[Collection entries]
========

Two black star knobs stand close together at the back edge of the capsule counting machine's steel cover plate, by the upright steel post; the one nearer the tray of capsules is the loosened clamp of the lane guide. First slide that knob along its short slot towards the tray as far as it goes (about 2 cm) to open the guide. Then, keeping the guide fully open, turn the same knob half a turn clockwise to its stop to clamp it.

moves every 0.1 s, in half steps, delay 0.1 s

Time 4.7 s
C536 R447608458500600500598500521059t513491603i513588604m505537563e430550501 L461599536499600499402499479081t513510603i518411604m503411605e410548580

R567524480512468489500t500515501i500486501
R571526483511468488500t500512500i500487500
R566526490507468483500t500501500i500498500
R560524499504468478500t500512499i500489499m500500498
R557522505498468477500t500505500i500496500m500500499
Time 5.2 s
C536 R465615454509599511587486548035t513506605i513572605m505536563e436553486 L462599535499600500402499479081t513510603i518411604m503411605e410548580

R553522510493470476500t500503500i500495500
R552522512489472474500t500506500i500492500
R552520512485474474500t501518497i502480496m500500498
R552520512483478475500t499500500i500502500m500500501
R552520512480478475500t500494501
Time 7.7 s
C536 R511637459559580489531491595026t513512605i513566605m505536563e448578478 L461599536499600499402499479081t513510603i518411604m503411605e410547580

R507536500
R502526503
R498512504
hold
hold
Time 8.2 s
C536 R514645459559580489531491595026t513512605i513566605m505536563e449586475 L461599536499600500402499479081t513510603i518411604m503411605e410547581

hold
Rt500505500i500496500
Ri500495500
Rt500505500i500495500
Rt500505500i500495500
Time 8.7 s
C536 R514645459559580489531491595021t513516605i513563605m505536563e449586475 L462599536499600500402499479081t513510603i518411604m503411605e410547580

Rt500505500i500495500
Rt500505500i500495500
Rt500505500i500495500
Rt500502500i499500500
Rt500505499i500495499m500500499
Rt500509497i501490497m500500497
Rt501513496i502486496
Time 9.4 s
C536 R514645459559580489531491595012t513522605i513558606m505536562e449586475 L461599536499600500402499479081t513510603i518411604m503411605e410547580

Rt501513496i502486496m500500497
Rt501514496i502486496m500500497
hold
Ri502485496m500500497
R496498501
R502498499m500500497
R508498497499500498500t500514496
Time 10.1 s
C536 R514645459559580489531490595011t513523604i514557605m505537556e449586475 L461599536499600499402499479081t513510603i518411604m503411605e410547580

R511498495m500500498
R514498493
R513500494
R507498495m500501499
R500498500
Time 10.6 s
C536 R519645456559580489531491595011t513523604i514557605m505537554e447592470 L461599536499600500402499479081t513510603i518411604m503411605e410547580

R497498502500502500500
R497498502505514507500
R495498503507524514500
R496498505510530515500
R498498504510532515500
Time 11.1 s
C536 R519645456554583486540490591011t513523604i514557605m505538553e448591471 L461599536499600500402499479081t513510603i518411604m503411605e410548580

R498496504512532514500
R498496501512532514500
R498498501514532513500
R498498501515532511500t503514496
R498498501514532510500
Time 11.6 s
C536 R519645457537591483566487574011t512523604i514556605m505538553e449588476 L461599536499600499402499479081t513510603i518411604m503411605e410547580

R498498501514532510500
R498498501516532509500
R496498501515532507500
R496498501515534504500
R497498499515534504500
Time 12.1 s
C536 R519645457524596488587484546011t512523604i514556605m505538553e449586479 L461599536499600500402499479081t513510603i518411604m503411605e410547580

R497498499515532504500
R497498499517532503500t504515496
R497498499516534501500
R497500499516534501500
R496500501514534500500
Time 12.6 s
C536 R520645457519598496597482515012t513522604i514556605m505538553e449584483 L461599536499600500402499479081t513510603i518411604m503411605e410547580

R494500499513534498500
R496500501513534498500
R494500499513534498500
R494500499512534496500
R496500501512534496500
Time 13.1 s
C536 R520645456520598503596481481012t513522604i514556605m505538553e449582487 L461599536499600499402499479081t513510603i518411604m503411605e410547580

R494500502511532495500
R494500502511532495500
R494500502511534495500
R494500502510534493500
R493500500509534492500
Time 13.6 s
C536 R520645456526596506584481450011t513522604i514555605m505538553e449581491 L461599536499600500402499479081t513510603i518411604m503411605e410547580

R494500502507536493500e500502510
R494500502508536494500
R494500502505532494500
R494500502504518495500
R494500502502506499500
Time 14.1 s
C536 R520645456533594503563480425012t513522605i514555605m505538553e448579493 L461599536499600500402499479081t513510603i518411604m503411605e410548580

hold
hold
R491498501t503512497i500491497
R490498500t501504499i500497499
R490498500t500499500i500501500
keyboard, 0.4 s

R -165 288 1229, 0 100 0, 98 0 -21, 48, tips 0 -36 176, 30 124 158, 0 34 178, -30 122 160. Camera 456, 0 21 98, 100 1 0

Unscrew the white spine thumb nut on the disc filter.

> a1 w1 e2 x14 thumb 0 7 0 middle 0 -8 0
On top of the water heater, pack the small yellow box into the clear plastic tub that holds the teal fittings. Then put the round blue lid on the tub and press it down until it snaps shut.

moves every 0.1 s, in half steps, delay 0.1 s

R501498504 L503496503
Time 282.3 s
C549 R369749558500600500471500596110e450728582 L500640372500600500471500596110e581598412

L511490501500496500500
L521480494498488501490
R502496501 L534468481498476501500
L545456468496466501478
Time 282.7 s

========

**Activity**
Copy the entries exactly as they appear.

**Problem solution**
Two black star knobs stand close together at the back edge of the capsule counting machine's steel cover plate, by the upright steel post; the one nearer the tray of capsules is the loosened clamp of the lane guide. First slide that knob along its short slot towards the tray as far as it goes (about 2 cm) to open the guide. Then, keeping the guide fully open, turn the same knob half a turn clockwise to its stop to clamp it.

moves every 0.1 s, in half steps, delay 0.1 s

Time 4.7 s
C536 R447608458500600500598500521059t513491603i513588604m505537563e430550501 L461599536499600499402499479081t513510603i518411604m503411605e410548580

R567524480512468489500t500515501i500486501
R571526483511468488500t500512500i500487500
R566526490507468483500t500501500i500498500
R560524499504468478500t500512499i500489499m500500498
R557522505498468477500t500505500i500496500m500500499
Time 5.2 s
C536 R465615454509599511587486548035t513506605i513572605m505536563e436553486 L462599535499600500402499479081t513510603i518411604m503411605e410548580

R553522510493470476500t500503500i500495500
R552522512489472474500t500506500i500492500
R552520512485474474500t501518497i502480496m500500498
R552520512483478475500t499500500i500502500m500500501
R552520512480478475500t500494501
Time 7.7 s
C536 R511637459559580489531491595026t513512605i513566605m505536563e448578478 L461599536499600499402499479081t513510603i518411604m503411605e410547580

R507536500
R502526503
R498512504
hold
hold
Time 8.2 s
C536 R514645459559580489531491595026t513512605i513566605m505536563e449586475 L461599536499600500402499479081t513510603i518411604m503411605e410547581

hold
Rt500505500i500496500
Ri500495500
Rt500505500i500495500
Rt500505500i500495500
Time 8.7 s
C536 R514645459559580489531491595021t513516605i513563605m505536563e449586475 L462599536499600500402499479081t513510603i518411604m503411605e410547580

Rt500505500i500495500
Rt500505500i500495500
Rt500505500i500495500
Rt500502500i499500500
Rt500505499i500495499m500500499
Rt500509497i501490497m500500497
Rt501513496i502486496
Time 9.4 s
C536 R514645459559580489531491595012t513522605i513558606m505536562e449586475 L461599536499600500402499479081t513510603i518411604m503411605e410547580

Rt501513496i502486496m500500497
Rt501514496i502486496m500500497
hold
Ri502485496m500500497
R496498501
R502498499m500500497
R508498497499500498500t500514496
Time 10.1 s
C536 R514645459559580489531490595011t513523604i514557605m505537556e449586475 L461599536499600499402499479081t513510603i518411604m503411605e410547580

R511498495m500500498
R514498493
R513500494
R507498495m500501499
R500498500
Time 10.6 s
C536 R519645456559580489531491595011t513523604i514557605m505537554e447592470 L461599536499600500402499479081t513510603i518411604m503411605e410547580

R497498502500502500500
R497498502505514507500
R495498503507524514500
R496498505510530515500
R498498504510532515500
Time 11.1 s
C536 R519645456554583486540490591011t513523604i514557605m505538553e448591471 L461599536499600500402499479081t513510603i518411604m503411605e410548580

R498496504512532514500
R498496501512532514500
R498498501514532513500
R498498501515532511500t503514496
R498498501514532510500
Time 11.6 s
C536 R519645457537591483566487574011t512523604i514556605m505538553e449588476 L461599536499600499402499479081t513510603i518411604m503411605e410547580

R498498501514532510500
R498498501516532509500
R496498501515532507500
R496498501515534504500
R497498499515534504500
Time 12.1 s
C536 R519645457524596488587484546011t512523604i514556605m505538553e449586479 L461599536499600500402499479081t513510603i518411604m503411605e410547580

R497498499515532504500
R497498499517532503500t504515496
R497498499516534501500
R497500499516534501500
R496500501514534500500
Time 12.6 s
C536 R520645457519598496597482515012t513522604i514556605m505538553e449584483 L461599536499600500402499479081t513510603i518411604m503411605e410547580

R494500499513534498500
R496500501513534498500
R494500499513534498500
R494500499512534496500
R496500501512534496500
Time 13.1 s
C536 R520645456520598503596481481012t513522604i514556605m505538553e449582487 L461599536499600499402499479081t513510603i518411604m503411605e410547580

R494500502511532495500
R494500502511532495500
R494500502511534495500
R494500502510534493500
R493500500509534492500
Time 13.6 s
C536 R520645456526596506584481450011t513522604i514555605m505538553e449581491 L461599536499600500402499479081t513510603i518411604m503411605e410547580

R494500502507536493500e500502510
R494500502508536494500
R494500502505532494500
R494500502504518495500
R494500502502506499500
Time 14.1 s
C536 R520645456533594503563480425012t513522605i514555605m505538553e448579493 L461599536499600500402499479081t513510603i518411604m503411605e410548580

hold
hold
R491498501t503512497i500491497
R490498500t501504499i500497499
R490498500t500499500i500501500
keyboard, 0.4 s

R -165 288 1229, 0 100 0, 98 0 -21, 48, tips 0 -36 176, 30 124 158, 0 34 178, -30 122 160. Camera 456, 0 21 98, 100 1 0

Unscrew the white spine thumb nut on the disc filter.

> a1 w1 e2 x14 thumb 0 7 0 middle 0 -8 0
On top of the water heater, pack the small yellow box into the clear plastic tub that holds the teal fittings. Then put the round blue lid on the tub and press it down until it snaps shut.

moves every 0.1 s, in half steps, delay 0.1 s

R501498504 L503496503
Time 282.3 s
C549 R369749558500600500471500596110e450728582 L500640372500600500471500596110e581598412

L511490501500496500500
L521480494498488501490
R502496501 L534468481498476501500
L545456468496466501478
Time 282.7 s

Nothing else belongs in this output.